Forward Looking Statements:
This press release may include predictions, estimates or other information that might be considered forward-looking within the meaning of applicable securities laws. While these forward-looking statements represent our current judgments, they are subject to risks and uncertainties that could cause actual results to differ materially. You are cautioned not to place undue reliance on these forward-looking statements, which reflect our opinions only as of the date of this release. Please keep in mind that we are not obligating ourselves to revise or publicly release the results of any revision to these forward-looking statements in light of new information or future events.
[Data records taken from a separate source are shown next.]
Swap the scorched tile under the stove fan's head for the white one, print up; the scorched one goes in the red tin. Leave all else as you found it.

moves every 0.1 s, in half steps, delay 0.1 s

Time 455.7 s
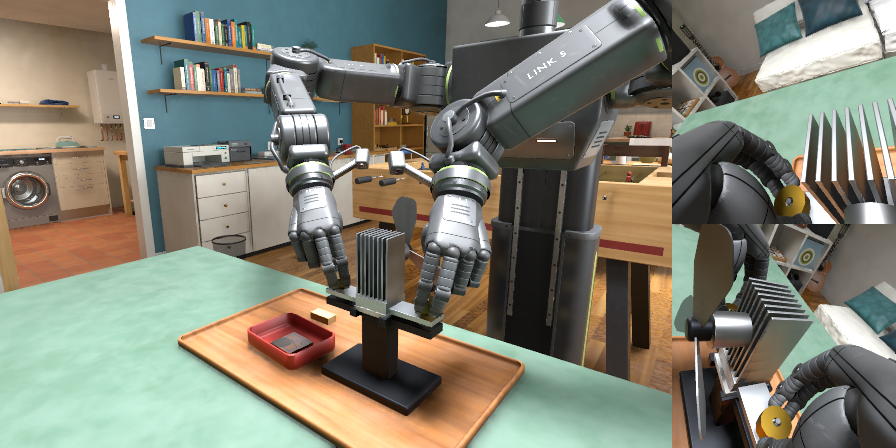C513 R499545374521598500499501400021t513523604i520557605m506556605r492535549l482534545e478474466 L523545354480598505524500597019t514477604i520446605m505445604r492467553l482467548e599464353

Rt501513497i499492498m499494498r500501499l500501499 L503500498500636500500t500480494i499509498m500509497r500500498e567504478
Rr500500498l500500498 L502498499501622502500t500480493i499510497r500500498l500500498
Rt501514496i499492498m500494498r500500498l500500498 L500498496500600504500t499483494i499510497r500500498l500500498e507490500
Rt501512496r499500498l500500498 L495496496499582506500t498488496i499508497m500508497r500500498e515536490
When used herein, words such as “look forward,” “believe,” “continue,” “building,” or variations of such words and similar expressions are intended to identify forward-looking statements. Factors that could cause actual results to differ materially from those contemplated in any forward-looking statements made by us herein are often discussed in filings we make with the United States Securities and Exchange Commission, available at: www.sec.gov, and on our website, at: www.growgeneration.com.